Machine learning models need to constantly evolve and learn as users interact and correct the machine learning. Working collaboratively with Deloitte we helped design a workflow that allows for the AI to automate as much as possible but also allows humans to interact and correct the machine learning outputs where machine learning is unsure in such a way that the corrections can be used to retrain the model.
AI makes predictions -> User corrects or accepts with low confidence predictions - > data fed back into Kortical -> AutoML -> Business defined acceptability tests -> deploy -> back to predict
In this way we can create fully automated self learning AI but with full reproducibility and testing before the models are updated.
MLOps - Deployment & Scaling
Industry is just starting to wake up to the challenges of MLOps (Machine learning operations), the deployment and maintenance of machine learning models. By our estimations this is a large chunk of why Gartner industry surveys show that most organisations expect to have a machine learning solution live in less than 1 year but on average take 4 years to get to live, as people tend to underestimate the challenge.
Deloitte are using complex machine learning models at scale, they require:
- Multiple deployment environments for testing, staging and production,
- Strict SLAs around uptime and availability
- The ability to scale and control compute resources to meet peaks and troughs
- Historical model audit and reproducibility
- Automated controls for creating, testing and deploying updated models
- Self learning AI, improving models as new data comes in
- Monitoring and support with automated reporting
Kortical supports all of this making deployment and operations a solved problem.
A key tenet of our collaboration with the Deloitte Tax team is that we’re helping them to upskill in the use of AI enablement tools like Kortical, so that they can produce their own models and IP.
To get the best possible results it really is a marriage of domain expertise, data-science skills and Kortical.
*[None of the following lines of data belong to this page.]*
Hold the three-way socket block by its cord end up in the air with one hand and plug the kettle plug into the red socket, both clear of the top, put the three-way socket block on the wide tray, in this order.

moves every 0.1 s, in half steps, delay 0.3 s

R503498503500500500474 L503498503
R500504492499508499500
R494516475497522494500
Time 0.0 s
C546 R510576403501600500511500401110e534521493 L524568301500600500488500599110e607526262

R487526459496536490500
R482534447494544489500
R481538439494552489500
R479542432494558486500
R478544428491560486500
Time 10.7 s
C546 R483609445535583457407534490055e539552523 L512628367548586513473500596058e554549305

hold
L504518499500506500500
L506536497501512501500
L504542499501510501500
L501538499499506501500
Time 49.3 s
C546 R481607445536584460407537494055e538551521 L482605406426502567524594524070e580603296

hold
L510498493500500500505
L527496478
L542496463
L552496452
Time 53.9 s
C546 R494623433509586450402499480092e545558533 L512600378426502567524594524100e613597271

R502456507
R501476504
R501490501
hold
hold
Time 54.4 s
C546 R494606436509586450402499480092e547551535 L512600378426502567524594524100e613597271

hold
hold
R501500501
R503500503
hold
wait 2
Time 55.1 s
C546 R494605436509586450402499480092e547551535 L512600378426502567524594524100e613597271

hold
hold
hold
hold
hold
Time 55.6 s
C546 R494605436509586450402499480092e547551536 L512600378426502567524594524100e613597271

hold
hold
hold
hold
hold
We worked with their domain experts and data-scientists, sharing best practice, processes and methodology and their data-sience team is now creating world class models, at speed, on Kortical, independently.
AI and machine learning are not a commodity. Better models, means improved ROI. In this case it means more automation and less human intervention required, which translates into cost savings where the human can do more valuable work.
The scope of the project was very ambitious, using machine learning to automate end to end from raw unstructured data, through to processed accounts but with the controls in place so humans can oversee, correct and teach the AI. To accomplish this required many machine learning models working together to automate various aspects of the workflow, as well as a UX created by Deloitte that tied it all together. The result took processing from 5 hours to 6 minutes, an incredible 50x productivity improvement. All while maintaining human level quality.
These results were achieved in a 6 month build, followed by User Acceptance Testing (UAT) and deployed shortly after. This 8x faster than Gartner averages for AI / machine learning solution deployment, while also being at the upper end of the scope / complexity of AI projects.